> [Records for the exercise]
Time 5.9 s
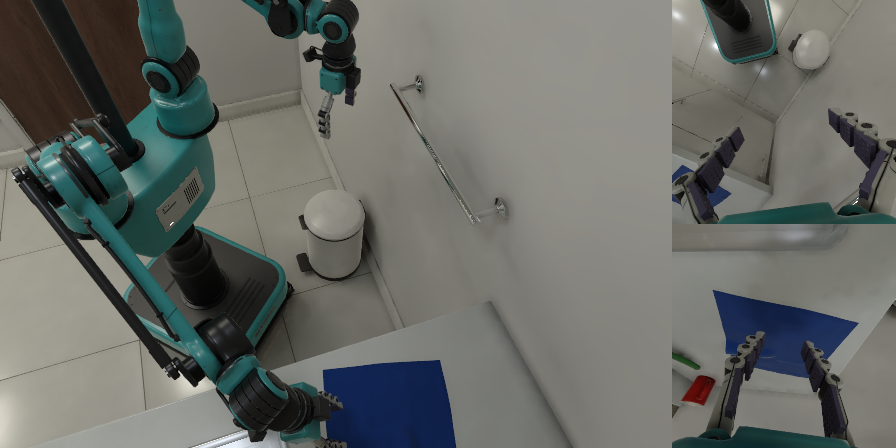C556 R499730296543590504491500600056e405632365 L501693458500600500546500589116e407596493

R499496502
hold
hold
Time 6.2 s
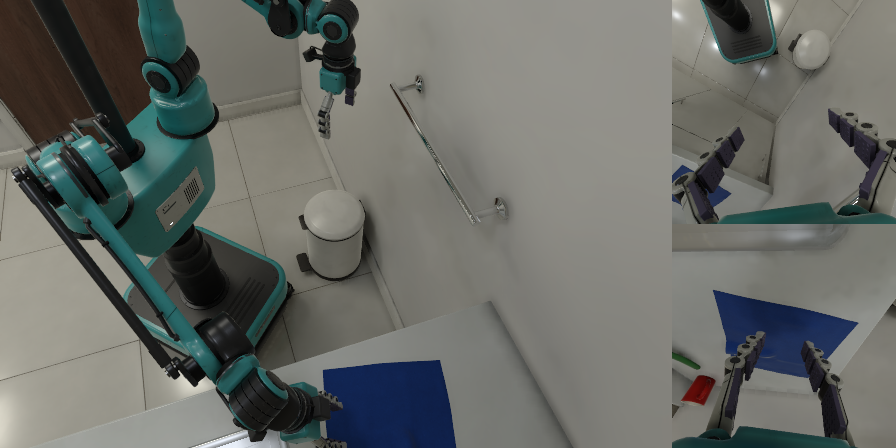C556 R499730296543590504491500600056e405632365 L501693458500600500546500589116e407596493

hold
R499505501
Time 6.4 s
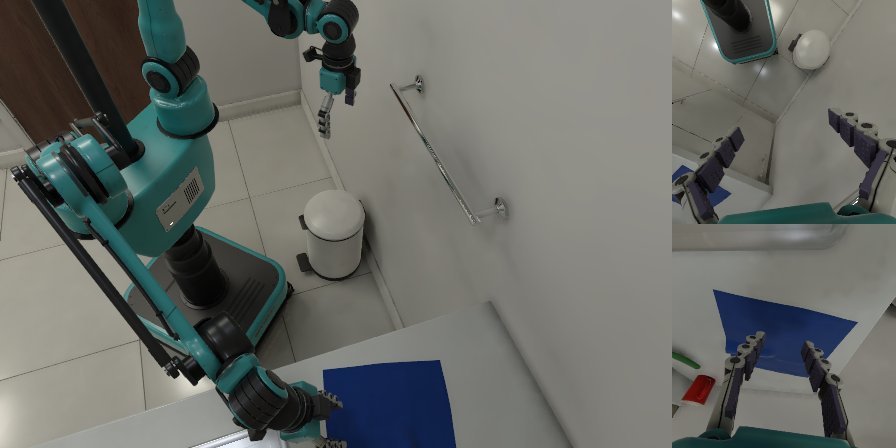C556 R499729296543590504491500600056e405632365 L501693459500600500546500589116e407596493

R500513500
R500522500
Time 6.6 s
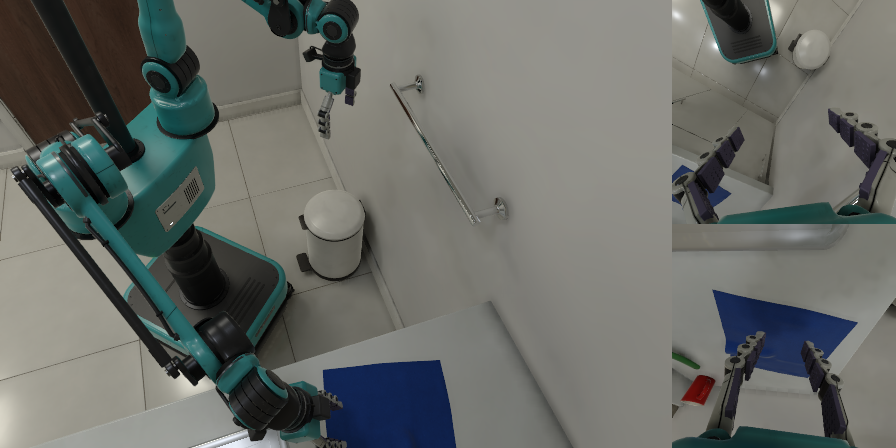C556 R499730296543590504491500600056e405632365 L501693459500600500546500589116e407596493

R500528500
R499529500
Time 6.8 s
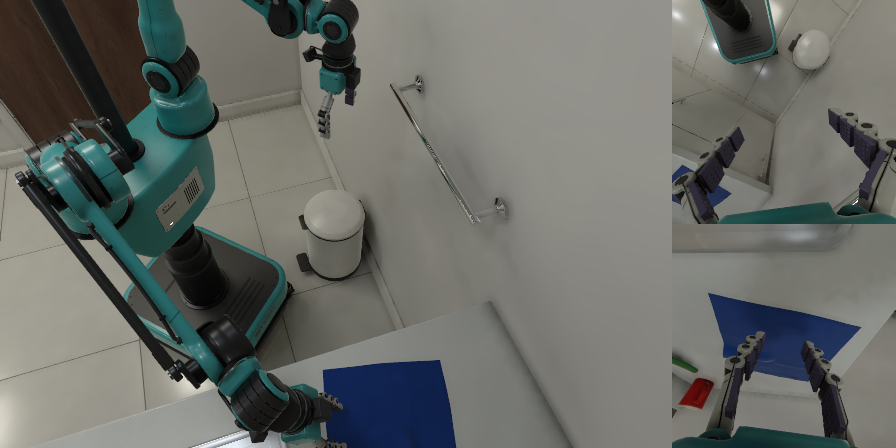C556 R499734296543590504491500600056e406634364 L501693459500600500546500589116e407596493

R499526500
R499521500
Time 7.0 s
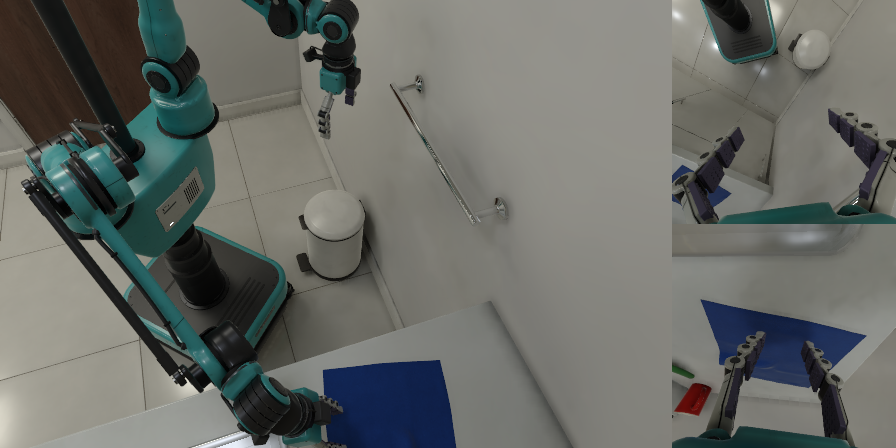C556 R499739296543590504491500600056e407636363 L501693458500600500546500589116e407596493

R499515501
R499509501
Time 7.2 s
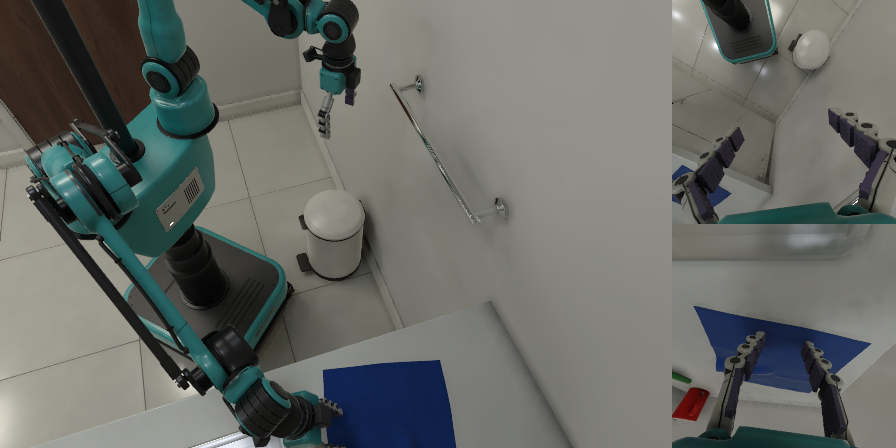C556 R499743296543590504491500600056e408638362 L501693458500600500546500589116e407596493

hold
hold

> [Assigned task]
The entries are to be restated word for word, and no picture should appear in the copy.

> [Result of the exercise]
Time 5.9 s
C556 R499730296543590504491500600056e405632365 L501693458500600500546500589116e407596493

R499496502
hold
hold
Time 6.2 s
C556 R499730296543590504491500600056e405632365 L501693458500600500546500589116e407596493

hold
R499505501
Time 6.4 s
C556 R499729296543590504491500600056e405632365 L501693459500600500546500589116e407596493

R500513500
R500522500
Time 6.6 s
C556 R499730296543590504491500600056e405632365 L501693459500600500546500589116e407596493

R500528500
R499529500
Time 6.8 s
C556 R499734296543590504491500600056e406634364 L501693459500600500546500589116e407596493

R499526500
R499521500
Time 7.0 s
C556 R499739296543590504491500600056e407636363 L501693458500600500546500589116e407596493

R499515501
R499509501
Time 7.2 s
C556 R499743296543590504491500600056e408638362 L501693458500600500546500589116e407596493

hold
hold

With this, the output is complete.